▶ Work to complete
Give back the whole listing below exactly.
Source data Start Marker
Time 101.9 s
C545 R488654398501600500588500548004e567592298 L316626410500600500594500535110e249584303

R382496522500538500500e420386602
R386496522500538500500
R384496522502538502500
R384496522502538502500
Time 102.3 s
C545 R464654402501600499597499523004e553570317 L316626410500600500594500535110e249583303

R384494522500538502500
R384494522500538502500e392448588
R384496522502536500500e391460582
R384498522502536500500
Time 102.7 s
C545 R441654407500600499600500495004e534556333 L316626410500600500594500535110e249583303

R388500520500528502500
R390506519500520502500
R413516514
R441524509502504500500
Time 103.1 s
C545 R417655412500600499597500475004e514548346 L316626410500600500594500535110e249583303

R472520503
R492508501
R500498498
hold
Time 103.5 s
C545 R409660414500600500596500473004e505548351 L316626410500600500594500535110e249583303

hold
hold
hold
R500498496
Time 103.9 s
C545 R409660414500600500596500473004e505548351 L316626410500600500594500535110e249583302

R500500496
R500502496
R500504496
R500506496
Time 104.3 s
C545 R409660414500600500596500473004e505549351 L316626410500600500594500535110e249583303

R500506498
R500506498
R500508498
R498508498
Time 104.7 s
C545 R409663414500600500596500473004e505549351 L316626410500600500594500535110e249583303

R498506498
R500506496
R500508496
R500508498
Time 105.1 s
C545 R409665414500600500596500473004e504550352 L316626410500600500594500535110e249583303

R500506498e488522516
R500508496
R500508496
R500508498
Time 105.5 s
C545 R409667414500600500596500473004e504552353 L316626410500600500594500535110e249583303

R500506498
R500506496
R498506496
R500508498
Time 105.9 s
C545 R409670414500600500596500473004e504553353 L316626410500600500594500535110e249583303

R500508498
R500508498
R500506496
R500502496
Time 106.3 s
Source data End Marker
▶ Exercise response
Time 101.9 s
C545 R488654398501600500588500548004e567592298 L316626410500600500594500535110e249584303

R382496522500538500500e420386602
R386496522500538500500
R384496522502538502500
R384496522502538502500
Time 102.3 s
C545 R464654402501600499597499523004e553570317 L316626410500600500594500535110e249583303

R384494522500538502500
R384494522500538502500e392448588
R384496522502536500500e391460582
R384498522502536500500
Time 102.7 s
C545 R441654407500600499600500495004e534556333 L316626410500600500594500535110e249583303

R388500520500528502500
R390506519500520502500
R413516514
R441524509502504500500
Time 103.1 s
C545 R417655412500600499597500475004e514548346 L316626410500600500594500535110e249583303

R472520503
R492508501
R500498498
hold
Time 103.5 s
C545 R409660414500600500596500473004e505548351 L316626410500600500594500535110e249583303

hold
hold
hold
R500498496
Time 103.9 s
C545 R409660414500600500596500473004e505548351 L316626410500600500594500535110e249583302

R500500496
R500502496
R500504496
R500506496
Time 104.3 s
C545 R409660414500600500596500473004e505549351 L316626410500600500594500535110e249583303

R500506498
R500506498
R500508498
R498508498
Time 104.7 s
C545 R409663414500600500596500473004e505549351 L316626410500600500594500535110e249583303

R498506498
R500506496
R500508496
R500508498
Time 105.1 s
C545 R409665414500600500596500473004e504550352 L316626410500600500594500535110e249583303

R500506498e488522516
R500508496
R500508496
R500508498
Time 105.5 s
C545 R409667414500600500596500473004e504552353 L316626410500600500594500535110e249583303

R500506498
R500506496
R498506496
R500508498
Time 105.9 s
C545 R409670414500600500596500473004e504553353 L316626410500600500594500535110e249583303

R500508498
R500508498
R500506496
R500502496
Time 106.3 s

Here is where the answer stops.